Andrew Byrd Mon, 08 Feb 2016 03:49:11 -0800

Hello Benjamin,

I was aware of Cap’n Proto, but thanks for pointing out FlatBuffer. I’ve 
studied this system and considered how it might be useful for OSM data 
exchange. Here are my impressions:

1. Each FlatBuffer message does indirection through a table "to allow for 
format evolution and optional fields”. The basic OSM data model is quite stable 
at this point and to my knowledge evolves only through the introduction of 
different tag strings. Unlike existing formats, I’d like vex to be extremely 
simple and non-extensible so developers can easily and completely support 
reading or writing it. I would hesitate to devote space in every serialized 
entity to unused extensibility features. 
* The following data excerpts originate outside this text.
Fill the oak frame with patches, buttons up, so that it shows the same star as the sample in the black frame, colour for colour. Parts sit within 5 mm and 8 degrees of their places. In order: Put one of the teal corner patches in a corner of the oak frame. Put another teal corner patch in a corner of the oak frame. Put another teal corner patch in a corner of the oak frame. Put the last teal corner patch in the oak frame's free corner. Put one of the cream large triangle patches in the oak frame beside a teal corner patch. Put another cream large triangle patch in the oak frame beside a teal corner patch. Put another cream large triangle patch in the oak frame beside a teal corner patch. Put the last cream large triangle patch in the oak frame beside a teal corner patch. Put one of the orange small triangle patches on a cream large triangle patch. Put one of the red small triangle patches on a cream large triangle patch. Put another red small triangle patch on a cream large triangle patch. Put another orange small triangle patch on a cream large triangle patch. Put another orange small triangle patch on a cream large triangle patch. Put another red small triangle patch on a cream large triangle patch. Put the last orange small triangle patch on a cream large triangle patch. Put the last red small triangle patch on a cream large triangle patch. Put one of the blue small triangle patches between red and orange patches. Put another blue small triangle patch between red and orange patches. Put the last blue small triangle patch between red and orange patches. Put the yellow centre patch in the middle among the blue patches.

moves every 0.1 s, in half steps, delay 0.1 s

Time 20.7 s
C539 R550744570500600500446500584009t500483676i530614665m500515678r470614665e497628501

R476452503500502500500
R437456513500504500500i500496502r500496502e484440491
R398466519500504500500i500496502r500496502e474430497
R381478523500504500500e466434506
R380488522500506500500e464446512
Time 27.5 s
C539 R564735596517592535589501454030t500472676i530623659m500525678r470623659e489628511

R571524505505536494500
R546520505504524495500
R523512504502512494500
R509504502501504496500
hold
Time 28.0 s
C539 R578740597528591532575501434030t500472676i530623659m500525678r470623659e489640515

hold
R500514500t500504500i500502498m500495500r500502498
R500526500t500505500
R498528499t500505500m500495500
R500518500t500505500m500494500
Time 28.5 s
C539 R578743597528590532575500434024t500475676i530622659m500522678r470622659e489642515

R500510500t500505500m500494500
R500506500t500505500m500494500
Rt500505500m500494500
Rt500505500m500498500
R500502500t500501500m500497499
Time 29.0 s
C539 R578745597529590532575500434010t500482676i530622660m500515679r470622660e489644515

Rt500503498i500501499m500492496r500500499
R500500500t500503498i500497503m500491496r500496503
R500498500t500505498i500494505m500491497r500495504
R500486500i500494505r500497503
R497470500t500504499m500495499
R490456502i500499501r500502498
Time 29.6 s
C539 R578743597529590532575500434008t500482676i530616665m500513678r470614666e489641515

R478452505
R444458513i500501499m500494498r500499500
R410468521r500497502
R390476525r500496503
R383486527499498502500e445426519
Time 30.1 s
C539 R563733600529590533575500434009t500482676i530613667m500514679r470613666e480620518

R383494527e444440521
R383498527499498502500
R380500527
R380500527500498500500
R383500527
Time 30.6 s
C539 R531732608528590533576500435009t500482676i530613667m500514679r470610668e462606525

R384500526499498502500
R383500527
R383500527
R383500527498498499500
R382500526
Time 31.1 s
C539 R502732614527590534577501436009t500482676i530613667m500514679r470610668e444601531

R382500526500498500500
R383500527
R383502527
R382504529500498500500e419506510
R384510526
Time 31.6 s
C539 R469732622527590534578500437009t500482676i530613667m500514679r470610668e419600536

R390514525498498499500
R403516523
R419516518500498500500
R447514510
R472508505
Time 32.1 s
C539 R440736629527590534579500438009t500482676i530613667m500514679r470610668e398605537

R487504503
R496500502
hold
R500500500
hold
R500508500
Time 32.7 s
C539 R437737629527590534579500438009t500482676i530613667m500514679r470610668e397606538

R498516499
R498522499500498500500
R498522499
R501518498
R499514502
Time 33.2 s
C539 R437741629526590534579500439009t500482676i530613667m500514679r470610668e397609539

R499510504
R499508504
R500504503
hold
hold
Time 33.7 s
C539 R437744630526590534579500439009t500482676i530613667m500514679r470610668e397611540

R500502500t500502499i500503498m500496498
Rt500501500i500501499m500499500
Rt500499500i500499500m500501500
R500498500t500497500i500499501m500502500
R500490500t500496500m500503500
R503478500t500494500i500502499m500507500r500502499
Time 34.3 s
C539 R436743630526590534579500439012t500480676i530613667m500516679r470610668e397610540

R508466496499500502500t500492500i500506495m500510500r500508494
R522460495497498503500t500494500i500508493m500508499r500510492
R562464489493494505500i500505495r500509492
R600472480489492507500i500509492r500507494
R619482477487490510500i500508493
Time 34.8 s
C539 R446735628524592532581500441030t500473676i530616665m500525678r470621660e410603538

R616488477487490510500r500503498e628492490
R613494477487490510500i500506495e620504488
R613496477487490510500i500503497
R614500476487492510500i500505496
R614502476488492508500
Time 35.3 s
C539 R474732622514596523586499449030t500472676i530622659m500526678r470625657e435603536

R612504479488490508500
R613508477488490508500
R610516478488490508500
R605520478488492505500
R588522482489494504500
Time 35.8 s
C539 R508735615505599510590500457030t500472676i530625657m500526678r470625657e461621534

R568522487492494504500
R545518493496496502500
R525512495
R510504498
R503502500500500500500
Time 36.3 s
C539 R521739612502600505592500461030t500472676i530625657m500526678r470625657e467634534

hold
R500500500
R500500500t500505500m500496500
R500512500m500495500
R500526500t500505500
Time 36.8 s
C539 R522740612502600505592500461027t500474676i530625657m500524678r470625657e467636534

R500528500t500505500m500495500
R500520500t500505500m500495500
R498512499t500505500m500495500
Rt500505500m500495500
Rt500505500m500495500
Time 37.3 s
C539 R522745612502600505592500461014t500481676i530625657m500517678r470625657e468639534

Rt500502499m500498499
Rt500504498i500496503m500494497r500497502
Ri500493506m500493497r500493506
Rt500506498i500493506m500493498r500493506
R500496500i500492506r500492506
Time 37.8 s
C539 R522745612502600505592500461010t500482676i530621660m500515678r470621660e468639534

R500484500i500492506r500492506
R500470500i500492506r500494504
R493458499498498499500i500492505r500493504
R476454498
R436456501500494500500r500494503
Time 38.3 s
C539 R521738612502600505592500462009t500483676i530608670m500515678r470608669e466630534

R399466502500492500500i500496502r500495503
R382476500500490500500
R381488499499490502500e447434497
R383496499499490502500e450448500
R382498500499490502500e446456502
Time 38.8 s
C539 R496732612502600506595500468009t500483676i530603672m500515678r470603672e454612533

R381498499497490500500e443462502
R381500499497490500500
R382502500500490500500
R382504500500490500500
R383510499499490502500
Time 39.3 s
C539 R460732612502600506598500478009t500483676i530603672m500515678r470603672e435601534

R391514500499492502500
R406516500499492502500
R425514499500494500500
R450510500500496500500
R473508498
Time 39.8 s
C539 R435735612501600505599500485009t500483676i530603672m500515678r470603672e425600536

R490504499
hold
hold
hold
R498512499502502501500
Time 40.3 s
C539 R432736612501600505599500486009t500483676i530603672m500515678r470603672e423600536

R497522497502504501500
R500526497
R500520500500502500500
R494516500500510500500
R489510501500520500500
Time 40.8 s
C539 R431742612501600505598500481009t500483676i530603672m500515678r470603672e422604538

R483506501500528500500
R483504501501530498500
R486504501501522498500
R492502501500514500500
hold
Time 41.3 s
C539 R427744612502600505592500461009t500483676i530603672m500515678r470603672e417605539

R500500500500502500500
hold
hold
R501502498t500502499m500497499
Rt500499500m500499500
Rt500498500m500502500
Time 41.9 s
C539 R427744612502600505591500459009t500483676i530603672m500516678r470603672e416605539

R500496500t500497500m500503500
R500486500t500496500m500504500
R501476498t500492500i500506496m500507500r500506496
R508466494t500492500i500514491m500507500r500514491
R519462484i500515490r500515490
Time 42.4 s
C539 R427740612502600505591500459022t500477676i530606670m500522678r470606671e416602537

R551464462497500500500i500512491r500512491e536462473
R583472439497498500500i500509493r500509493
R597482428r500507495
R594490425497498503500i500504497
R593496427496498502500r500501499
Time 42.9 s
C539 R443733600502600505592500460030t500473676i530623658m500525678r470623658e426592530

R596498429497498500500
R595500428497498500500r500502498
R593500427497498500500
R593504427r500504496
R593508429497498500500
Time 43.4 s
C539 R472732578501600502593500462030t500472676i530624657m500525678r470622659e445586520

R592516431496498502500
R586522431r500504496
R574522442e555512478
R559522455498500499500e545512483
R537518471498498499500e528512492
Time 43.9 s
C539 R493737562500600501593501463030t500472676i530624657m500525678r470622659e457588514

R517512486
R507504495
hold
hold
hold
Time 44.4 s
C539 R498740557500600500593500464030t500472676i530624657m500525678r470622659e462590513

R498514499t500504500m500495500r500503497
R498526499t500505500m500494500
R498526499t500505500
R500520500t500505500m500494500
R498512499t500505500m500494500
2. FlatBuffer messages use fixed-width integers throughout, for both field 
values and vtable entries. OSM entity IDs are now 64 bits wide. Vtable entries 
are 32 bits wide and are used to refer to all strings and vectors, which are 
“never stored in-line”. The buffer will contain a very large proportion of 
zeros and repeated or unnecessary bytes (redundant fragments of coordinates and 
successive OSM entity references, offsets to strings and vectors). To get even 
remotely close to the file sizes we are accustomed to, the FlatBuffers would 
need to be inside compressed blocks. To achieve anything like comparable file 
sizes, we’d want to delta-code most numeric fields and probably apply 
variable-byte coding, i.e. pre-filter the data to assist the general purpose 
compression in its job. However, FlatBuffer inherently does not support 
variable-width integers.

3. Generally speaking, I can certainly see the appeal of using code generated 
from a schema to support a format quickly and reliably in several languages. 
But one of the main difficulties I encountered with OSM PBF is that it requires 
the developer to mix automatically generated Protobuf code with various bits of 
hand-rolled code to handle the block structure, compression, delta coding, 
string tables, etc. diminishing the appeal of code generation. In a well 
designed format, the code to parse each individual OSM entity (or interpret it 
in-place) could in fact be quite simple compared to this compression and 
block-handling code, and I’m not sure we gain much by generating it. To achieve 
reasonably compact file sizes, FlatBuffer would still require mixing custom 
code into and around generated code. This would defeat one of my major design 
goals.

4. FlatBuffer allows accessing buffer contents without parsing or dynamic 
allocations, which is a laudable goal. However, the vex format as it is 
currently defined would also allow iterative access to every entity with no 
dynamic allocations, requiring only an initial pass over each entity to 
determine the offsets of tags, references, etc. before use. You could refer to 
this as “parsing the entity” but I expect it would have a near zero impact on 
speed (and potentially zero impact considering that the data needs to be pulled 
into the processor cache for use anyway). Also, the file sizes we are 
accustomed to depend on delta coding, which is a cumulative process. While 
entire blocks may be skipped over, we must scan over all entities within a 
block to progressively decode coordinates or entity references. Random access 
within a block is not compatible with delta coding, nor do I see much use for 
it in a bulk data transfer and archiving format. So I think it’s a non-problem 
that we have to sequentially interpret the entities within each block.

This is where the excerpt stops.